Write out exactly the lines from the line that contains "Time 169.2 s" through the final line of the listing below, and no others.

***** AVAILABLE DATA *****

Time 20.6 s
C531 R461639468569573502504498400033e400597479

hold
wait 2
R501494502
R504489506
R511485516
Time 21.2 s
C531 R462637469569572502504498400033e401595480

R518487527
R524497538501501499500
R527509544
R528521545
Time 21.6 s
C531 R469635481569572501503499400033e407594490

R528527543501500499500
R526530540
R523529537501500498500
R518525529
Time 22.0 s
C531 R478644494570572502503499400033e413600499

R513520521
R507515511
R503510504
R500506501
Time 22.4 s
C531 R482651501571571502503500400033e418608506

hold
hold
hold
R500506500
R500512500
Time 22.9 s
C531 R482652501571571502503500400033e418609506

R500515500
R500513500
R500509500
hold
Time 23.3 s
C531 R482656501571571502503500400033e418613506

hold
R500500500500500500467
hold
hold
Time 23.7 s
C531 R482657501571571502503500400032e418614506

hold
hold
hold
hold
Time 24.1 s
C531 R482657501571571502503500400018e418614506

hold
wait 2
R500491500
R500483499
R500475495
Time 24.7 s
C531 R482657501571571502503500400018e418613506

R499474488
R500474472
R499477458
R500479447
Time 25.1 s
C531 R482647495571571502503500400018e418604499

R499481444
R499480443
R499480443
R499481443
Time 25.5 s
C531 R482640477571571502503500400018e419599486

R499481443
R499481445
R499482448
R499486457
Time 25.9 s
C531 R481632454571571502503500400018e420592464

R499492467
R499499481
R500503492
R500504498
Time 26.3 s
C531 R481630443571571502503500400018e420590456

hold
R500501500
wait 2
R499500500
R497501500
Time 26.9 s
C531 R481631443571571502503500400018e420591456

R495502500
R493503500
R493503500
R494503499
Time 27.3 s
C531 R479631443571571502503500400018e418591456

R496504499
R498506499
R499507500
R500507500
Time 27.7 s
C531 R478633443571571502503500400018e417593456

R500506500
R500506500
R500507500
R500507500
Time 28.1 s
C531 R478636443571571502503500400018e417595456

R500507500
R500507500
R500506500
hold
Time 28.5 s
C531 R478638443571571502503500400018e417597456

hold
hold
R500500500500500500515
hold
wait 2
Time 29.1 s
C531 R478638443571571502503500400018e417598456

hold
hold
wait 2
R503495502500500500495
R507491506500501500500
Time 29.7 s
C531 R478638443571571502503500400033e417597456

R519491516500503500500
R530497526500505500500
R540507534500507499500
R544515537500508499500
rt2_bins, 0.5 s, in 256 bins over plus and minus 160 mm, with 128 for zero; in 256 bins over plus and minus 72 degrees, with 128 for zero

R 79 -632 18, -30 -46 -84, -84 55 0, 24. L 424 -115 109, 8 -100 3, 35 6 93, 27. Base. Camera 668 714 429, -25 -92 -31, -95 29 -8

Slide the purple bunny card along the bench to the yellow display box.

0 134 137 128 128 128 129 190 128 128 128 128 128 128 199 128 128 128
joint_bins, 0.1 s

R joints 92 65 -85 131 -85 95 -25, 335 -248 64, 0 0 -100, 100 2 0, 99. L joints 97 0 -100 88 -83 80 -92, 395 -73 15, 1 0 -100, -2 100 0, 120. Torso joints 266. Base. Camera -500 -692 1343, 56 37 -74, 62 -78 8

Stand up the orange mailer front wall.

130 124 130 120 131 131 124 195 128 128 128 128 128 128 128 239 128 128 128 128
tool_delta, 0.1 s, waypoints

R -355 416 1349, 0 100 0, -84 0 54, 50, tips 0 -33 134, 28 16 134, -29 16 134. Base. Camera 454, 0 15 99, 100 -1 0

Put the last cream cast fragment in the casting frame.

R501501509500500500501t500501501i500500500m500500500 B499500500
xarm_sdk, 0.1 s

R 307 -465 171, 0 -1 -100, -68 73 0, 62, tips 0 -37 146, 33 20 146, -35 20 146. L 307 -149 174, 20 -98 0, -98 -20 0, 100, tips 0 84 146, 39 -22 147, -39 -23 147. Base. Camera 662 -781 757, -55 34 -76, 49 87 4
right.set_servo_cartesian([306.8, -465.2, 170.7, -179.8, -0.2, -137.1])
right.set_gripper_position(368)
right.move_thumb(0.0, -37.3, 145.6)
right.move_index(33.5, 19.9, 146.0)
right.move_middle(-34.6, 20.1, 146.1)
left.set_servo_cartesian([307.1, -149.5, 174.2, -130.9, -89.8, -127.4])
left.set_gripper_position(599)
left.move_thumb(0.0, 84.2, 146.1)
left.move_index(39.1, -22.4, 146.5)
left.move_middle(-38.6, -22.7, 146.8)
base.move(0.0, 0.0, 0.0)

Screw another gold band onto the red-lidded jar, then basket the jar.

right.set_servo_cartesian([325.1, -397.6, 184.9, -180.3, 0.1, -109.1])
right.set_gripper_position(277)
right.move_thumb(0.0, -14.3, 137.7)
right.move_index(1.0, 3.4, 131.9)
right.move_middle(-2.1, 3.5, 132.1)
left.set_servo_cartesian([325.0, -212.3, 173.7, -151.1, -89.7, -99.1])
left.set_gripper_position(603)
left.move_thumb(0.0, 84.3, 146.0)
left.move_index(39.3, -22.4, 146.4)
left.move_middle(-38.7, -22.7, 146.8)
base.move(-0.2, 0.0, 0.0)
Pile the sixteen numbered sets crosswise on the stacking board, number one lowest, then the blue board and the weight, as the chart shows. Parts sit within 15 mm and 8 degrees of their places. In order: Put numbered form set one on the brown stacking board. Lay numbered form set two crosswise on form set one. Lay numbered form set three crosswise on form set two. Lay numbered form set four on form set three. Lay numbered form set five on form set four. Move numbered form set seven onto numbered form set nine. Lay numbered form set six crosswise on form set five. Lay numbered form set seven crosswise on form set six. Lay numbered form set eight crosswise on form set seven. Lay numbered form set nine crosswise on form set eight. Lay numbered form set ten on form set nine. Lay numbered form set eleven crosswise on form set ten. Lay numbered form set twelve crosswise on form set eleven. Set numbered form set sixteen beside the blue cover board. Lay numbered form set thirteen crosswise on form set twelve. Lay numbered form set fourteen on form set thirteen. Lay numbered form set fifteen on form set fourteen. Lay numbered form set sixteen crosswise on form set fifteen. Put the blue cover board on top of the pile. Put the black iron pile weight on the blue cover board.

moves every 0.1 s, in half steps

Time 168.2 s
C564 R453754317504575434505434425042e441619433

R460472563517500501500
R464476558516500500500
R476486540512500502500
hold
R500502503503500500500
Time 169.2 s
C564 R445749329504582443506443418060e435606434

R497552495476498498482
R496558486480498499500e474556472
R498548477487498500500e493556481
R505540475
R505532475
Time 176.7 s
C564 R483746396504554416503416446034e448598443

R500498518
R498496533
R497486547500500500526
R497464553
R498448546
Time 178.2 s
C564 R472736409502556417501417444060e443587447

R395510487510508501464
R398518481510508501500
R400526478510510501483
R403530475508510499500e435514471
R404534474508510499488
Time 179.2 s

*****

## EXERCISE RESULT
Time 169.2 s
C564 R445749329504582443506443418060e435606434

R497552495476498498482
R496558486480498499500e474556472
R498548477487498500500e493556481
R505540475
R505532475
Time 176.7 s
C564 R483746396504554416503416446034e448598443

R500498518
R498496533
R497486547500500500526
R497464553
R498448546
Time 178.2 s
C564 R472736409502556417501417444060e443587447

R395510487510508501464
R398518481510508501500
R400526478510510501483
R403530475508510499500e435514471
R404534474508510499488
Time 179.2 s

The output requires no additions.